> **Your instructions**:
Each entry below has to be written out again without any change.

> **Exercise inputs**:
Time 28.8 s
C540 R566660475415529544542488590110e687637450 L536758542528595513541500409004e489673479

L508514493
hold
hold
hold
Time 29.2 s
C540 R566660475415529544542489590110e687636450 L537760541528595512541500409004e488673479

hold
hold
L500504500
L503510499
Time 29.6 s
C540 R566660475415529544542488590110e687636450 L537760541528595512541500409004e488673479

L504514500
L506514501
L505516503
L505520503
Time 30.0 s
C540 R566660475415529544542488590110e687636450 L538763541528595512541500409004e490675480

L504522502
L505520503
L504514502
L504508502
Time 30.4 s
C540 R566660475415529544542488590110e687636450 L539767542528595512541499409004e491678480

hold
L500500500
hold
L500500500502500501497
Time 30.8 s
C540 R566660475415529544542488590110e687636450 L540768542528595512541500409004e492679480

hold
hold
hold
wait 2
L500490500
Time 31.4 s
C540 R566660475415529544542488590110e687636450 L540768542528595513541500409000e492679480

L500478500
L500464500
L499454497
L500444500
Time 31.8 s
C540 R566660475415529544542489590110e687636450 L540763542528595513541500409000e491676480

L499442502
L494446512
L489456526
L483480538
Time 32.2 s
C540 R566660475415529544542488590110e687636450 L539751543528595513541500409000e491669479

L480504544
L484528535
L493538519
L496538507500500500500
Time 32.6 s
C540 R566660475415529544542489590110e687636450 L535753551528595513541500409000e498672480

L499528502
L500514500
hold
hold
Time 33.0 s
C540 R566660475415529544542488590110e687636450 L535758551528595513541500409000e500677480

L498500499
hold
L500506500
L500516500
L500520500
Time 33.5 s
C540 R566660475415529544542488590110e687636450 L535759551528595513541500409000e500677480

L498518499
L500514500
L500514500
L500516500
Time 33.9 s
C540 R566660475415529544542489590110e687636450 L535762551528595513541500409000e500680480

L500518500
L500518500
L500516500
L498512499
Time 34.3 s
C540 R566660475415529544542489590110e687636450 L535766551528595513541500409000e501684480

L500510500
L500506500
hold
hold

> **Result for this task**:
Time 28.8 s
C540 R566660475415529544542488590110e687637450 L536758542528595513541500409004e489673479

L508514493
hold
hold
hold
Time 29.2 s
C540 R566660475415529544542489590110e687636450 L537760541528595512541500409004e488673479

hold
hold
L500504500
L503510499
Time 29.6 s
C540 R566660475415529544542488590110e687636450 L537760541528595512541500409004e488673479

L504514500
L506514501
L505516503
L505520503
Time 30.0 s
C540 R566660475415529544542488590110e687636450 L538763541528595512541500409004e490675480

L504522502
L505520503
L504514502
L504508502
Time 30.4 s
C540 R566660475415529544542488590110e687636450 L539767542528595512541499409004e491678480

hold
L500500500
hold
L500500500502500501497
Time 30.8 s
C540 R566660475415529544542488590110e687636450 L540768542528595512541500409004e492679480

hold
hold
hold
wait 2
L500490500
Time 31.4 s
C540 R566660475415529544542488590110e687636450 L540768542528595513541500409000e492679480

L500478500
L500464500
L499454497
L500444500
Time 31.8 s
C540 R566660475415529544542489590110e687636450 L540763542528595513541500409000e491676480

L499442502
L494446512
L489456526
L483480538
Time 32.2 s
C540 R566660475415529544542488590110e687636450 L539751543528595513541500409000e491669479

L480504544
L484528535
L493538519
L496538507500500500500
Time 32.6 s
C540 R566660475415529544542489590110e687636450 L535753551528595513541500409000e498672480

L499528502
L500514500
hold
hold
Time 33.0 s
C540 R566660475415529544542488590110e687636450 L535758551528595513541500409000e500677480

L498500499
hold
L500506500
L500516500
L500520500
Time 33.5 s
C540 R566660475415529544542488590110e687636450 L535759551528595513541500409000e500677480

L498518499
L500514500
L500514500
L500516500
Time 33.9 s
C540 R566660475415529544542489590110e687636450 L535762551528595513541500409000e500680480

L500518500
L500518500
L500516500
L498512499
Time 34.3 s
C540 R566660475415529544542489590110e687636450 L535766551528595513541500409000e501684480

L500510500
L500506500
hold
hold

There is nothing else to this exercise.